My stomach has been about the same. Every time I decrease my prednisone dose, I get sick again. Dr. Smith has been great, even though I'm starting to feel like I'm probably the bain of his existance. :) He finally did say that he wants me to see someone at the University of Utah to get another opinion because he can't figure out why I'm still having so much trouble. I have an appointment Thursday the 28th...wish me luck. I increased my prednisone dose again this last Thursday back to 40 mg but actually haven't started to feel much better. Sunday was horrible. I was ok in the morning when I went to church. I came home and took like a 2 hour nap, and when I woke up I did not feel so good and it just kept getting worse and worse...until I was curled up in a ball in my bed bawling because it hurt so bad. I had taken imodium and percocet and neither seemed to do anything for a LONG time. Finally about 8:00 I decided I was going to live and was able to get up for awhile. I went to bed later and the next morning I miraculously made it work. Today I talked to Dr. Smith again who told me to start taking 80 mg of prednisone, which I was not excited about. I can tell that it is making my face poofy. It has also made me a little bit grumpy at times and affects how I sleep. But hopefully it will help and I can start decreasing it again in 3 days. He also gave my an antibiotic. Dr. Smith told me if it doesn't help to call him this weekend because he's on call. He's so nice. I'm just trying to wait patiently for one more week and praying I get some answers. It's weird that it has all of a sudden decided to get really bad the last few months. Before if I got pouchitis, it wasn't very bad and I could take an antibiotic and it would go away. Now it gets really bad and doesn't go away...ahhh! Anyway, I guess there was a little complaining in there, so sorry about that. :) I guess life goes on and I can't just put my life on hold because I have a stomach ache. I just need to be patient...

p.s. Sorry no pictures in such a long post.

3 comments:

Brock and Kristina said...

Oh man jilly bug! I am sorry that you have to go through all this junk. Thanks for your thoughts on GC and patience. I too struggle with patience....not to take away from what you are going through, because that really stinks. Since being a mom I've realized how hard it is to have patience....and I had an epiphany recently (maybe it only pertains to me, but I'll share anyhow) It's not something we will ever totally attain. It's a verb, not a noun. Ya know? It's something we will ALWAYS have to strive for and try to do better with, or else patience wouldn't really be patience ya know? I think it's comforting to know that it's something that everyone struggles with I think.

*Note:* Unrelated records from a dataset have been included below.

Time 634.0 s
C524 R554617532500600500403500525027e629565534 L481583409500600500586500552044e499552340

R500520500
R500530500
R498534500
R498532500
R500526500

Although, your struggles are from such a different perspective!! I hope the U doctor appt goes well and he can help you out!!! You are in our prayers!

Dani said...

I'm sorry Jill. It's not fair you have to be so sick. Not fair at all. I thought of you during those conference talks - it's sad that someone talks about pain and I immediately think of you :( I think it's a great idea to get a second opinion - hopefully they'll have an epiphany of what's making you so sick and be able to fix it. Sorry about the puffy face...I think you're pretty no matter what!! Thanks for the reminder on patience, I know that's something I struggle with.

Halfords said...

I'm so sorry this is something you have to deal with. I was reading this blog the other day and they had this quote posted from the Ensign. They didn't say who said it or which Ensign it was in but I think it applies to you-
"When someone has an ailment or an illness and they are healed as the result of a blessing, their faith is being strengthened. But for those who aren't healed but continue faithful, their faith is being perfected. The first is a faith-promoting experience. The second is a faith-perfecting experience."

I think that's really cool! You are in a faith perfecting experience!